Turning back to a console, Bodan said, “Coming up on the enclosure.”
The ship began to decelerate. A secondary iris popped open ahead of them, and then they were through, still braking hard, as they emerged into a much larger sealed space. By now, Falcon judged, they must be deep inside Io—perhaps beneath the magma layer, even inside the core itself.
It was clear that the Springer-Soames had been busy.
The space inside Io was an artificial chamber many tens of kilometres across, the curvature of distant walls traced by a haze of fine red lines. And occupying much of the central part of the chamber was some kind of engine, or power plant, scaled up to mountainous proportions. The thing was walnut-shaped, with a kind of axle running through the middle of it, extending out both ends and sinking into colossal plugs on either side of the chamber. In fact, this engine was comfortably larger than any spacecraft or station Falcon had ever seen—larger even than the Acheron—no part of it smaller than kilometres across, the whole titanic assemblage itself the size of a small moon.

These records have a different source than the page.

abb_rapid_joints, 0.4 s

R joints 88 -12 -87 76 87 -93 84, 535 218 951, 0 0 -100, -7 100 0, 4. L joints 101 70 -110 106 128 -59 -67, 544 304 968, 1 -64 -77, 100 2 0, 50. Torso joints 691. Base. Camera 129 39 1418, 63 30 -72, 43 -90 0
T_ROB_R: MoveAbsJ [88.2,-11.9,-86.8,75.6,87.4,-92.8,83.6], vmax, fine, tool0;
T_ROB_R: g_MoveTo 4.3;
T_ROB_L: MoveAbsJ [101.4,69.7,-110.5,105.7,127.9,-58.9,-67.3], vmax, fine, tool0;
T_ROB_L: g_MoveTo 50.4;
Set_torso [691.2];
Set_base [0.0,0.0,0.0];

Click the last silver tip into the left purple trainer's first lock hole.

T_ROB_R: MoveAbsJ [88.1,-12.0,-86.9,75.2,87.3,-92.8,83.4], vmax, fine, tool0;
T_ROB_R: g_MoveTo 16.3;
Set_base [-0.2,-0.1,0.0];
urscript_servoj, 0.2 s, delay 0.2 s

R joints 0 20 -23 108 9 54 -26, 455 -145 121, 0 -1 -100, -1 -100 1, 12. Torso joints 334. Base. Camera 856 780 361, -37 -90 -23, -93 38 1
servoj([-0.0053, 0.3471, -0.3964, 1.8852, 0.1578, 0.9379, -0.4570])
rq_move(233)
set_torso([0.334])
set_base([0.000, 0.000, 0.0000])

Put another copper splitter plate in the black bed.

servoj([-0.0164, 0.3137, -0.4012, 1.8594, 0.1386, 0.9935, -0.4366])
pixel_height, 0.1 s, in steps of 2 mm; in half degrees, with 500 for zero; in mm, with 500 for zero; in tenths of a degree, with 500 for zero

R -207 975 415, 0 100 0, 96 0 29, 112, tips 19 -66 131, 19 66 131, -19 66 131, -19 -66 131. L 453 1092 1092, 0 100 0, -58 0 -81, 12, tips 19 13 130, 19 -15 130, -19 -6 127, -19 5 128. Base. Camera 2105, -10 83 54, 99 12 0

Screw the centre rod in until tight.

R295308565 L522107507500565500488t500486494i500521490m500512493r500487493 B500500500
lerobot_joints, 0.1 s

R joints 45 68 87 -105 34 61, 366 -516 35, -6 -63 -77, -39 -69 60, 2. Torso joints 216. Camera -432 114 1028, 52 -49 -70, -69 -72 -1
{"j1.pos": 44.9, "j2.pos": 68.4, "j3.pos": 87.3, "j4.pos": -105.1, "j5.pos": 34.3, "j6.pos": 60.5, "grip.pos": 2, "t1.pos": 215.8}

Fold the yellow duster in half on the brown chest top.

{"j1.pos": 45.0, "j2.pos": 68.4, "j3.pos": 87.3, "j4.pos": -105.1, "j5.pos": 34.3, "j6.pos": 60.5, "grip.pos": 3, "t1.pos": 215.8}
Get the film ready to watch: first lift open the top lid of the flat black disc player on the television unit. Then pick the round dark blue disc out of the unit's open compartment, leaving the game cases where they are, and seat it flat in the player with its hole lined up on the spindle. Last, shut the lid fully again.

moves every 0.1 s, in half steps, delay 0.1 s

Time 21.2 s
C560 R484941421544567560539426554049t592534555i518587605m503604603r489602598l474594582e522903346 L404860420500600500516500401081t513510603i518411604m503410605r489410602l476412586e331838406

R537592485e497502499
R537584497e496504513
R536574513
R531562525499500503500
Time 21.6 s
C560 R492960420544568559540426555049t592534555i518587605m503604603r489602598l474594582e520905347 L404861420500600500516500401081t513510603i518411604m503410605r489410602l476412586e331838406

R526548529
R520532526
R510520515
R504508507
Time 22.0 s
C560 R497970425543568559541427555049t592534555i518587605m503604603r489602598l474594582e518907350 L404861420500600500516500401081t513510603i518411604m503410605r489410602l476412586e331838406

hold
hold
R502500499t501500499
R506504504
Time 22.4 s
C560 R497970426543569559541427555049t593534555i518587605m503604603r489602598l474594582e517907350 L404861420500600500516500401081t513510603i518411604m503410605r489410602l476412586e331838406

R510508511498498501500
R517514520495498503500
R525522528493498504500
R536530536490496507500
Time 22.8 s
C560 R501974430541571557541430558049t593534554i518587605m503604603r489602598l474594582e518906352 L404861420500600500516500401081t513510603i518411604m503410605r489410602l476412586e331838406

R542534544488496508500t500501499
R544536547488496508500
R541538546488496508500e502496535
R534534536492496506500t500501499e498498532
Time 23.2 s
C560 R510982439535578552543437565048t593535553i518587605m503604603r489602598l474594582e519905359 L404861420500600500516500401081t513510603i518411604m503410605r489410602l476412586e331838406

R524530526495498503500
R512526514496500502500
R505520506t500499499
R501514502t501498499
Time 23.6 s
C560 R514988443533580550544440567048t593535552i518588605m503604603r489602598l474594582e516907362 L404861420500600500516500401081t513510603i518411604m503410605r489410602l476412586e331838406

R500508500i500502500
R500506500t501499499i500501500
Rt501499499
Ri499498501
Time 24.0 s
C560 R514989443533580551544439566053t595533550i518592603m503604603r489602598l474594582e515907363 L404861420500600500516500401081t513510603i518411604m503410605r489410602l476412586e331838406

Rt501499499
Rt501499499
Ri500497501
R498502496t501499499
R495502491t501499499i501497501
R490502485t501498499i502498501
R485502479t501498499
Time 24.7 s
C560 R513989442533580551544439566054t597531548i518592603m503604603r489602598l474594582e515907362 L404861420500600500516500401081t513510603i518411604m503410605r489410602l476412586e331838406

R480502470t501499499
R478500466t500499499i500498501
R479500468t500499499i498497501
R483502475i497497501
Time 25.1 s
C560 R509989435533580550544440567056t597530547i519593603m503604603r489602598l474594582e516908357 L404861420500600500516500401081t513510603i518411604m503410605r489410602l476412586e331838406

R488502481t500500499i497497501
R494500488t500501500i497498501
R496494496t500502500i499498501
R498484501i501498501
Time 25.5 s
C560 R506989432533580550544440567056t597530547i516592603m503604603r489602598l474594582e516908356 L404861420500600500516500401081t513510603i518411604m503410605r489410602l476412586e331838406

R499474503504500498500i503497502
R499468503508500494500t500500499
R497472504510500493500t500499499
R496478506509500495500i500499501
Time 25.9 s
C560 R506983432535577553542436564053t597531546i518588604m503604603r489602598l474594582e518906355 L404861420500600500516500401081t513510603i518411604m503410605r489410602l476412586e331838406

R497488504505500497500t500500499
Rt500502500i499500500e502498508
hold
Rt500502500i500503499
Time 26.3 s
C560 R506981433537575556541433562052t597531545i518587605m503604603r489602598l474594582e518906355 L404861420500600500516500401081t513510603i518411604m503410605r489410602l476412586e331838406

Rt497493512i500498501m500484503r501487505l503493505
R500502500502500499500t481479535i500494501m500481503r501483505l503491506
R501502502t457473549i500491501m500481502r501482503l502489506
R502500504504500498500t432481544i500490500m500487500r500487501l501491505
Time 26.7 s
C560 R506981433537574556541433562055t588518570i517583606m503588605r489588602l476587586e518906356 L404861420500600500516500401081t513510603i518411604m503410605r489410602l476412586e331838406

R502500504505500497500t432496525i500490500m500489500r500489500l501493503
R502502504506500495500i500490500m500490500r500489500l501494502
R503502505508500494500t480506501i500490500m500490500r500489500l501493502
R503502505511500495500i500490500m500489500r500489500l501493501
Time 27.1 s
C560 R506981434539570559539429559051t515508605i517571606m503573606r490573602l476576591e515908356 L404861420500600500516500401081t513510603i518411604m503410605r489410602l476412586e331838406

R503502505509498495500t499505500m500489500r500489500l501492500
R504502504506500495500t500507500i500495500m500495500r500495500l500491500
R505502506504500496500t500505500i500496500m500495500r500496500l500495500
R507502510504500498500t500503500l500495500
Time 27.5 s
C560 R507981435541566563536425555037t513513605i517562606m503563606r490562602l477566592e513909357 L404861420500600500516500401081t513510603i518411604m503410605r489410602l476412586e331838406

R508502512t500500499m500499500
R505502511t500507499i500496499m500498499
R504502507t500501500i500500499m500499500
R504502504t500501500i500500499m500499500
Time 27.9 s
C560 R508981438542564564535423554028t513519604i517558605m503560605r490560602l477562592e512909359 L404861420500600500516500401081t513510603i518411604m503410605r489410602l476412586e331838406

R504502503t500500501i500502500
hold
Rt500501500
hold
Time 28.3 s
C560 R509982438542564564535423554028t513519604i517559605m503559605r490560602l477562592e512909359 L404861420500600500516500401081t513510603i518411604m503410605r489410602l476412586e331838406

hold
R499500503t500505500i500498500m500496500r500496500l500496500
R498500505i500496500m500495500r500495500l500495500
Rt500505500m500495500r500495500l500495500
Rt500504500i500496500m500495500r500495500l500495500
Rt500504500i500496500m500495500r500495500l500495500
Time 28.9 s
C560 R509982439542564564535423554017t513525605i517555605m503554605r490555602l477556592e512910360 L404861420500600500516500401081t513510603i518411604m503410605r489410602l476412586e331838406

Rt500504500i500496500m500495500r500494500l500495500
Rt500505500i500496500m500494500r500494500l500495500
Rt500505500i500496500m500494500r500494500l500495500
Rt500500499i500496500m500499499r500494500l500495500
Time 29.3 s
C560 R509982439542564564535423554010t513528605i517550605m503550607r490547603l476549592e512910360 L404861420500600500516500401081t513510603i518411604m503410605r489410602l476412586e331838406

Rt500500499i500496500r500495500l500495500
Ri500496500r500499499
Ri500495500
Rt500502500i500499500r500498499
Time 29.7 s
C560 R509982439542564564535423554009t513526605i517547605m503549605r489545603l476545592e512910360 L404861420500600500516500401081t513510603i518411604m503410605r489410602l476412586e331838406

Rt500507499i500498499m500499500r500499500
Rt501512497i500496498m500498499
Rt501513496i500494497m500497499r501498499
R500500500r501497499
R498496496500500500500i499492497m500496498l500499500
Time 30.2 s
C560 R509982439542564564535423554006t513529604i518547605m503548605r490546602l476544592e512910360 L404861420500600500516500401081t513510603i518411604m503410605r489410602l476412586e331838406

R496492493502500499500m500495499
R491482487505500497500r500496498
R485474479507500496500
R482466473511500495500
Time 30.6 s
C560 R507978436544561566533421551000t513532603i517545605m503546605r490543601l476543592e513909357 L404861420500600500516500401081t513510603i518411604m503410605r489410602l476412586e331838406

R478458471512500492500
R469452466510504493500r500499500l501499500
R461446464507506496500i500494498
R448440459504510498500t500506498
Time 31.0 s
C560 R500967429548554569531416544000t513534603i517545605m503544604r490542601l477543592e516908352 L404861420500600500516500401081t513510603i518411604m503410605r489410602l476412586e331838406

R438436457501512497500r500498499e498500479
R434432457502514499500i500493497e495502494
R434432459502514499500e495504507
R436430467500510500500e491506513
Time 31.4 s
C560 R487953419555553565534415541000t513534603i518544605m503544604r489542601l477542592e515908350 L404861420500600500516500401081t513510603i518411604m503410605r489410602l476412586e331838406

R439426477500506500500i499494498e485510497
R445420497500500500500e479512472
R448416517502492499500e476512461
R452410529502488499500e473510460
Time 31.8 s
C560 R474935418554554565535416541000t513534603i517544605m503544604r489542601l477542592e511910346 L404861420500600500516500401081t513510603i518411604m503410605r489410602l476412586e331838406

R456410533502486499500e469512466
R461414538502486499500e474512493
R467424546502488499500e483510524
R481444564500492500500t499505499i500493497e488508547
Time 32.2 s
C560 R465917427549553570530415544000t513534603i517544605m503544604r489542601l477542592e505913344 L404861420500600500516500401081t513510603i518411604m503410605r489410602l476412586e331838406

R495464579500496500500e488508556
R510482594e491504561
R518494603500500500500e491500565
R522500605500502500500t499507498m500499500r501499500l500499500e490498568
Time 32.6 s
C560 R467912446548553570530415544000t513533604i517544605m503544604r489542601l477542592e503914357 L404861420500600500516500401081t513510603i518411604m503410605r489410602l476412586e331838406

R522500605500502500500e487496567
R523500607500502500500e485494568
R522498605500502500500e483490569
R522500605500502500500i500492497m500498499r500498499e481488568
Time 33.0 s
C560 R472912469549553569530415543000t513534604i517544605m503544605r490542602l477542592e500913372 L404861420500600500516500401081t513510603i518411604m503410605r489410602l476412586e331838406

And all cunningly bottled inside Io.
The Springer ship, reduced to the proportion of a krill next to a blue whale, nosed slowly along the length of the device. Floodlights picked out areas of detail, with the occasional pinprick flash of a laser or welding tool hinting at ongoing activity. Falcon could see no human workers—they would have been lost in the detail.
“I take it this isn’t some immense bomb?”
“We call it the MP,” Bodan said. “Short for Momentum Pump. It’s a starship engine, in all but function. In fact the basic technology came from research into interstellar travel, the physics and engineering.”
“We already sent starships. The Acorn ships—one of your own ancestors was involved—”
“Toys. The records expunged. For now, we’ve a better use for the technology. What can move an asteroid-sized starship to a quarter of the speed of light can just as easily move a moon. Maybe not as fast or as far—but then again it doesn’t need much of a push.”
“You see, Howard, when the MP is activated,” Valentina said, “it will alter the orbit of Io. Within a few circuits—much less than a week—the moon’s altered course will bring it down. We will smash Io into Jupiter, destroying the moon utterly, of course, but also disrupting the Jovian atmosphere beyond anything it will have known since the formation of the solar system. The Machines won’t survive. Nor will the medusae, or any other element of the Jovian ecology. But that is a price we will willingly accept.” She smiled. “So that’s our cunning plan, Howard. Brutal but effective, don’t you think?”
Falcon struggled to grasp the idea, the sheer scale of it—the audacity—the insanity. “Shoemaker-Levy 9,” he said.
Valentina frowned. “What?”
“A comet that hit Jupiter, long ago. The medusae still sing of that event. But this . . .”
“The medusae will sing no songs of Io, Howard. There won’t be any medusae left.”
“I’ll say this for the two of you. You’re doing a splendid job of turning my sympathies to the Machines.”
“Your sympathies don’t interest us,” Valentina said. “But you do care about the medusae.” She grinned. “We’ll show you we’re serious. We’ll show you what our engine can do. In the meantime, perhaps we should give you time to think it over. You can do that while we have you . . . checked over.”